Hi Vlad,

--- On Mon, 9/15/08, Vladimir Nesov <[EMAIL PROTECTED]> wrote:
> We do design these systems. Even if there is no "top
> manager" of the
> design and production process, even if nobody holds the
> whole process
> in one mind, it is a result of application of optimization
> pressure of
> individual people. I don't see how ability to create
> economically
> driven processes fundamentally differs from complicated
> engineering
> projects like putting a man on the moon of a Boeing. People
> can
> organize processes more powerful than individual humans,
> and there are
> limitations to how far you can improve individual
> performance, where
> you can run things in parallel and iterate over accumulated
> results.

Hmm, I see it differently. In the case of a Boeing or man on the moon there is 
a single goal that can be clearly articulated, from which all other subgoals 
derive. In the case of the market, can you clearly articulate a super-goal? Not 
really, because nobody actually has control of it. The design is emergent 
because it serves many actors with competing goals, not a single actor or 
organization that can control the market in accordance with its own goals.
 
> Applicability to designing intelligence is nontrivial (do
> you mean the
> process of designing an intelligence or the workings of
> designed
> intelligence?). 

I mean the actual design of brains as selected by evolution - I'm suggesting 
that, like a marketplace, our minds are comprised of large numbers of 
independent "actors" that compete and cooperate, and the interaction of those 
myriad pieces gives rise to a super-organization in roughly the same way that 
the marketplace is a super-organization of myriad buyers and sellers.

> You can't
> create an intelligent process from using known economic
> processes on
> stupid agents

Really?  What's the basis of that assertion?

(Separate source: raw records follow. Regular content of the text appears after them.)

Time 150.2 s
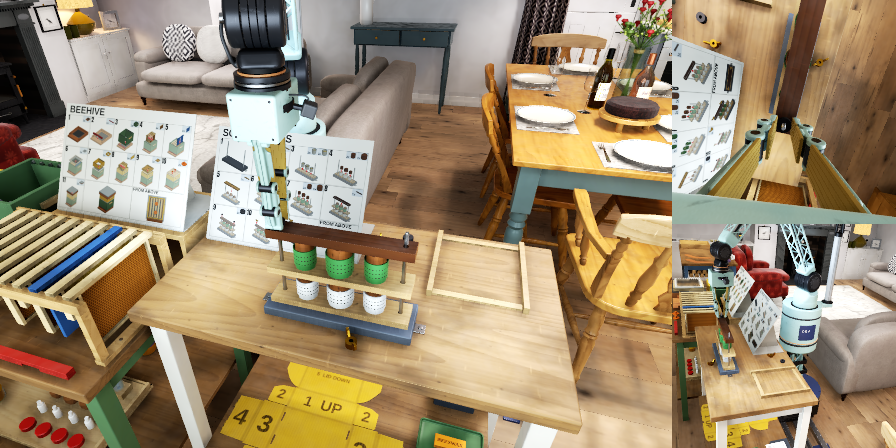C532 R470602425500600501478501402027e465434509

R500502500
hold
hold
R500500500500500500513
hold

> -- it might be a good direction to research
> what
> economy-like processes will result in powerful
> optimization, but it's
> not like currently known economic processes obviously lead
> to that
> (maybe they obviously don't to someone more familiar
> with the field).

I'm not actually saying that you can build an AI just by modeling an economy. I 
am suggesting however that the self-organization inherent in our economy looks 
to me like a rather obvious clue about how our brains/minds work.

> You can't take an algorithm currently fueled by
> intelligence (human
> economy), take intelligence out of it and hope that there
> will be
> enough traces of intelligence essence left to do the work
> regardless.

I think the point of the article I sent is that the market, in all its 
complexity, is not conceivable by human intelligence except in terms of gross 
simplifications. We cannot purposefully run the economy, we can only constrain 
it (e.g., this is why communism failed). BTW, this goes to Valentina's story a 
while back about control.

In other words, the intelligence of the market lies in its emergent aspect.  
It's like a fire - you don't design it, you shape it... you create the 
conditions for the flow to emerge. Is this not true of brains and minds?